1974年頃、当時有名なSPが有りました。AR社AR3a。アコースティックサスペンション方式と云う「密閉型エンクロージャー」で低域を再生する方式。後のYAMAHA#1000M等のブックシェルフSPに多大な影響を与えたSPです。クラシックのカラヤンやJAZZのマイルス・デイビスが使っていると云う事で非常に気になるSPでした。当該品は2007年にエッジの破れた中古で購入しました。エッジを張り替えて使えるようにしました。
AR3aは初期型が音が良いとの事を覚えていましたので初期型を選択。

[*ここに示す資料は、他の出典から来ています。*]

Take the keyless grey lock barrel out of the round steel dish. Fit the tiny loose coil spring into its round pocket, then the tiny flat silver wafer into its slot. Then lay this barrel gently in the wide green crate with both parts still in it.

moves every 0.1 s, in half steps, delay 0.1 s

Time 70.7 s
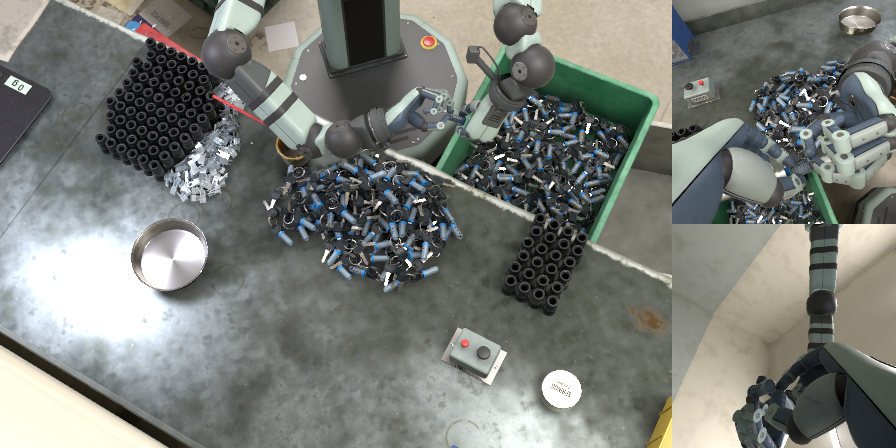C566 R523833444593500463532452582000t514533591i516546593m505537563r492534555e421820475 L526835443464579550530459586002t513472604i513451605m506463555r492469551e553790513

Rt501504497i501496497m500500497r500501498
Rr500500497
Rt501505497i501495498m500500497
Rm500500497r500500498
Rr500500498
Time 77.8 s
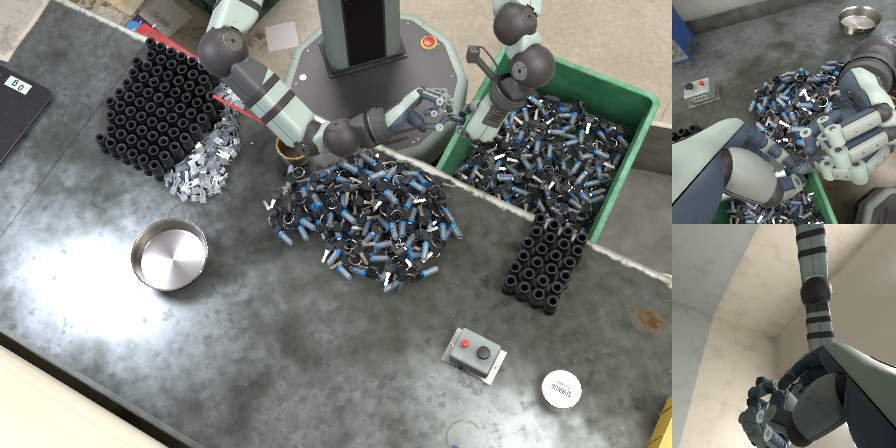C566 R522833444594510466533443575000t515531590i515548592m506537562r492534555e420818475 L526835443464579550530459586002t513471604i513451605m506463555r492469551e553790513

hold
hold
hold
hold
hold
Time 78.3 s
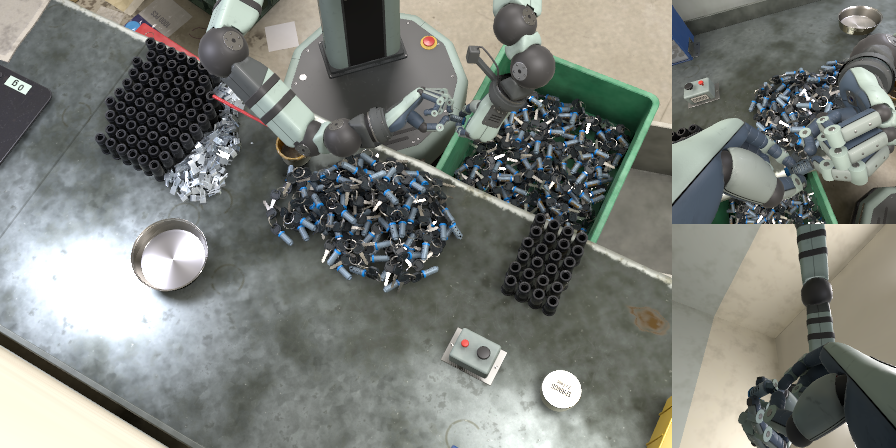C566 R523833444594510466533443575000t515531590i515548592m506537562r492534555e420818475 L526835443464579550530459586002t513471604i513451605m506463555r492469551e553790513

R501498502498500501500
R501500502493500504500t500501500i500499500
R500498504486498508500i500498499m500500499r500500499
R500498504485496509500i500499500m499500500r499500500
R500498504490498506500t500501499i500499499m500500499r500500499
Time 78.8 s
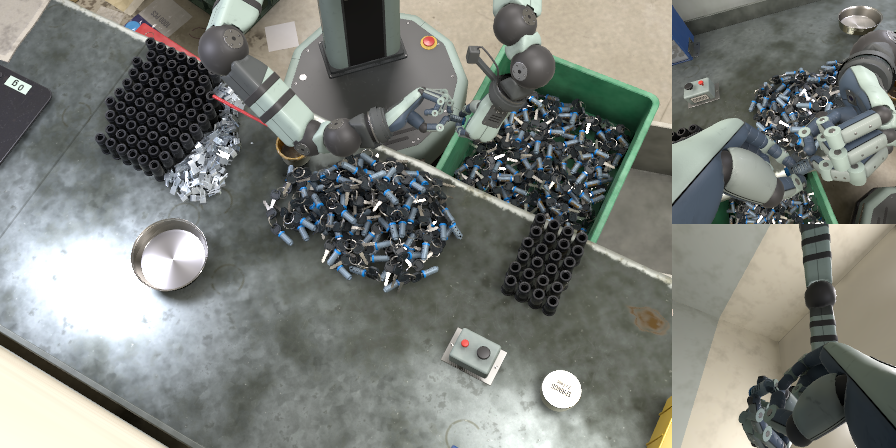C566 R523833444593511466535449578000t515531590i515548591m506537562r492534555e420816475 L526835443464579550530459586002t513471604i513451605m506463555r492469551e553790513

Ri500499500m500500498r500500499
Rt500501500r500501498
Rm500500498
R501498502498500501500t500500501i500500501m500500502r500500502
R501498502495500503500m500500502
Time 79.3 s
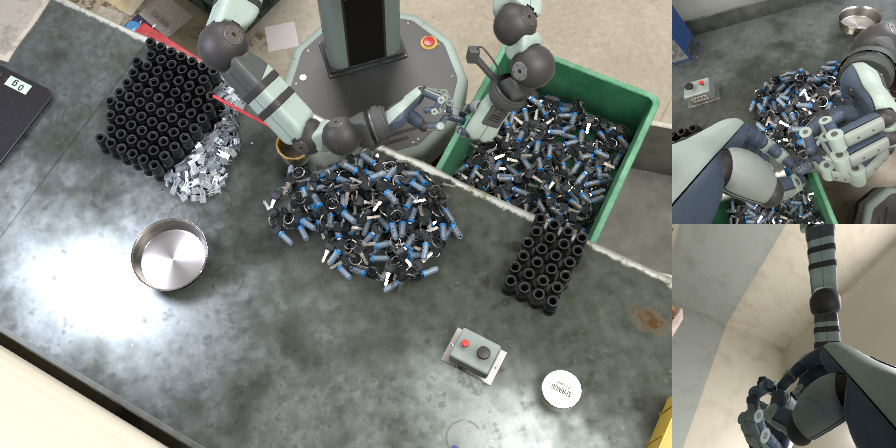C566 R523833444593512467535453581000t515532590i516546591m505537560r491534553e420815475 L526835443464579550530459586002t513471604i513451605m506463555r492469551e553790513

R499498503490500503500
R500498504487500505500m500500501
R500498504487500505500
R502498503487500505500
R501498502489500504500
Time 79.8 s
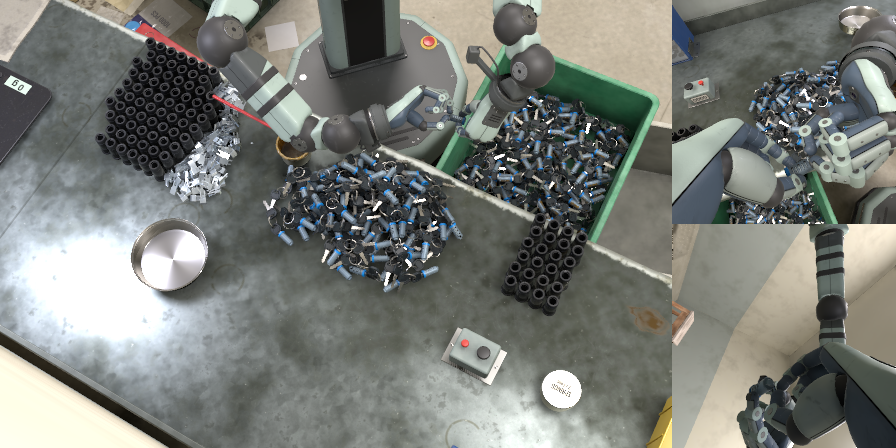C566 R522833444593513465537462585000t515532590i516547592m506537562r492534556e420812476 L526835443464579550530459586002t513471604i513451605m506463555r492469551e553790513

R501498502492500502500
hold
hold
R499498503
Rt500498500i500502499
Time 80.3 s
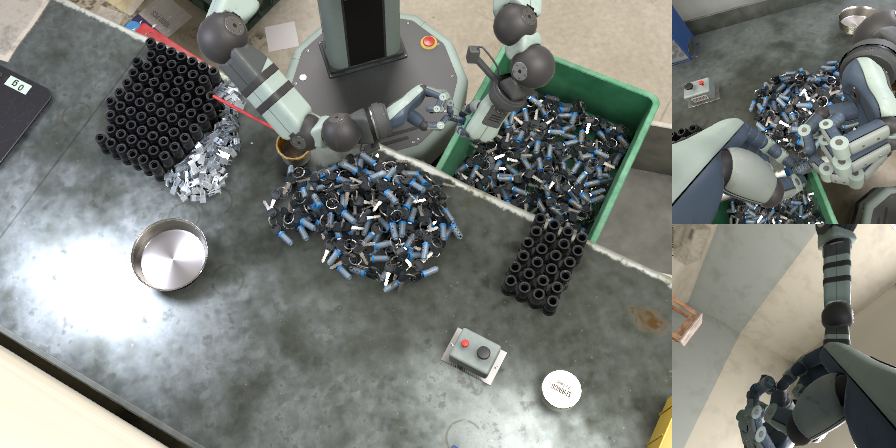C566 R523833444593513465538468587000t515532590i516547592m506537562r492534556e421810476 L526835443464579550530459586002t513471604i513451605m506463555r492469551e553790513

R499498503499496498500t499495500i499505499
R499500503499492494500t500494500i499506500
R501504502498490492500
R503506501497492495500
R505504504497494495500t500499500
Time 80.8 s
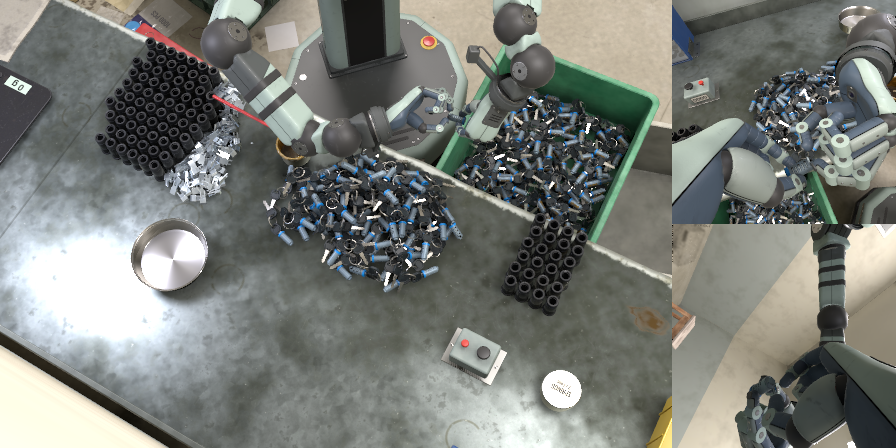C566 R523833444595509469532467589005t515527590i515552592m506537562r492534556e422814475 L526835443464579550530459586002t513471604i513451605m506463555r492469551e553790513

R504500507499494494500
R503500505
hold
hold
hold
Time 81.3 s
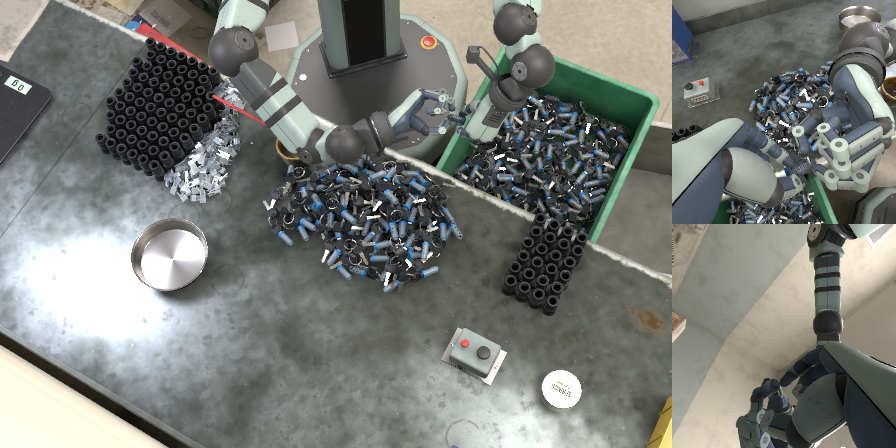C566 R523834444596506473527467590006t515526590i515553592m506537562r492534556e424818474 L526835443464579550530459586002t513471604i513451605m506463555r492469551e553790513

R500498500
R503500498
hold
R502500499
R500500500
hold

どんなサウンドが出てくるかと期待して試聴に臨みましたが、長く眠っていたSPらしく直ぐには目覚めてくれませんでした。鳴らし始めは「こもった様なサウンド」で良い印象を持ちませんでした。3ヶ月近く鳴らし込みましたが良くなる気配も見せず、とうとうこちらが根負けしました。

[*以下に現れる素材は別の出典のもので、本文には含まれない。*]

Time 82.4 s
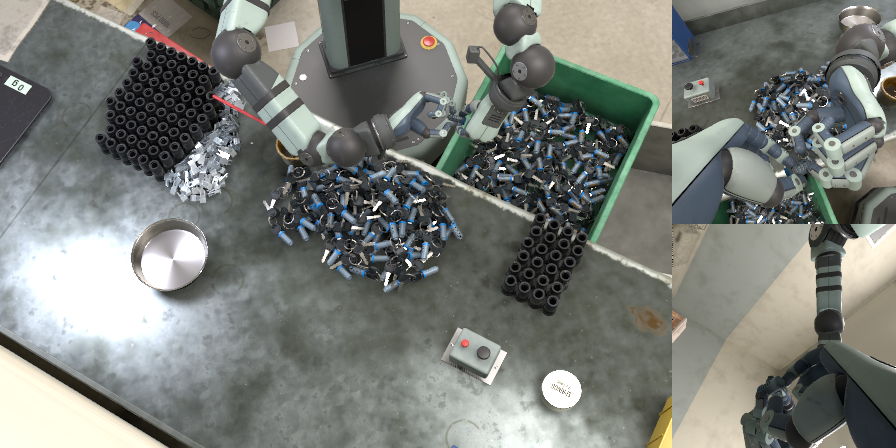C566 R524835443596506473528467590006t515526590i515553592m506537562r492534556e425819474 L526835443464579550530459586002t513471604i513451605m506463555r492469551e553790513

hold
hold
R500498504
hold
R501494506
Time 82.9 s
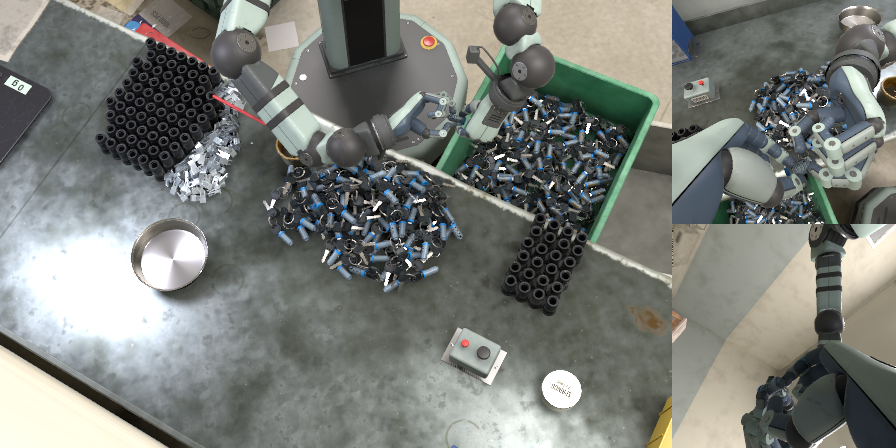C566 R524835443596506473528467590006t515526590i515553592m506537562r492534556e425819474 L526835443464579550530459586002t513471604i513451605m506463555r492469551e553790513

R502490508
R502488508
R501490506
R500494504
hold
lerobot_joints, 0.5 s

有る方のお話では、古いAR3aのネットワークやアッテネーターをオーバーホールしたら「見違えるような美音になった」と伺いました。
もう少し頑張って鳴らしこめばよかったのかな?と後悔の念も有りますが、「密閉型SP」の音の出方に共通の部分を感じ、そのまま手放してしまいました。当時はメインシステム3セットの発展途上な時期でもあり、メインシステムが有れば他には要らないかも?と云う思いが強かった事も有ります。今なら時間をかけて鳴らし込める心の余裕が有りますね。
このSPのみ「内部配線」を交換していませんでした。まったくのオリジナル状態での感想です。

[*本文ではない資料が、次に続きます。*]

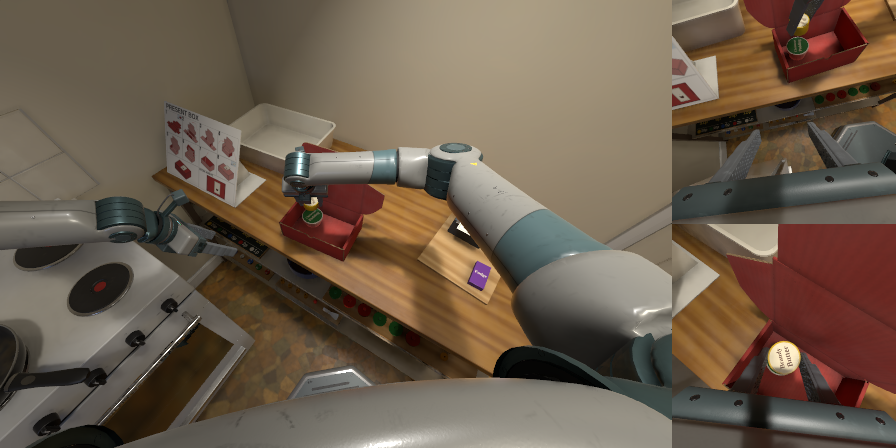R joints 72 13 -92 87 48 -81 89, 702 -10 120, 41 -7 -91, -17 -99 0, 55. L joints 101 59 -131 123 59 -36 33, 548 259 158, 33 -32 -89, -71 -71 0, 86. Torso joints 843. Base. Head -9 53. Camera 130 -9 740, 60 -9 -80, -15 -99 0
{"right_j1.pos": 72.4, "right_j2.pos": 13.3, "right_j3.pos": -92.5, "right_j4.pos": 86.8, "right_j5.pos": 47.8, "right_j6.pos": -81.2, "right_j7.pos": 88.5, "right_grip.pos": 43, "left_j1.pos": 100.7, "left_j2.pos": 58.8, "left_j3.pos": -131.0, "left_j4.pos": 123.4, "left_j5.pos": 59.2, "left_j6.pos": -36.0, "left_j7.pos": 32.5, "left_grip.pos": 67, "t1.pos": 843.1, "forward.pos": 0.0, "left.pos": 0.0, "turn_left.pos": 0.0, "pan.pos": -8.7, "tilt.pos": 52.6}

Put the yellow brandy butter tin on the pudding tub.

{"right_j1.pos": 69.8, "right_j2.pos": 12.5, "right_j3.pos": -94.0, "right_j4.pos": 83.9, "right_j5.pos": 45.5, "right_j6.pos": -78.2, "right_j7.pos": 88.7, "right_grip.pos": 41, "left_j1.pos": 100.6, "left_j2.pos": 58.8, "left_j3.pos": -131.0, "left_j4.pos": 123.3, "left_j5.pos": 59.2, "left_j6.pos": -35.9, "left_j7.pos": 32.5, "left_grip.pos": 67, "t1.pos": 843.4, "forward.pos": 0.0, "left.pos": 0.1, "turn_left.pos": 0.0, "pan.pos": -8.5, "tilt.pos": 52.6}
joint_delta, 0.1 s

ARについては鳴らし込む前に手放してしまったのでチョッとおしい気もしています。あの頃は小型SPの出し入れが多くて、常時5セット位は有りました。
クラシック好きなのでボザークのムーリッシュに一時思いを寄せていた事が有ります。今でもあの家具調の箱には目を引かれます。サウンドも奥行き方向の再現に優れ、狭い部屋でオーケストラを聴いたら・・・等と思っています。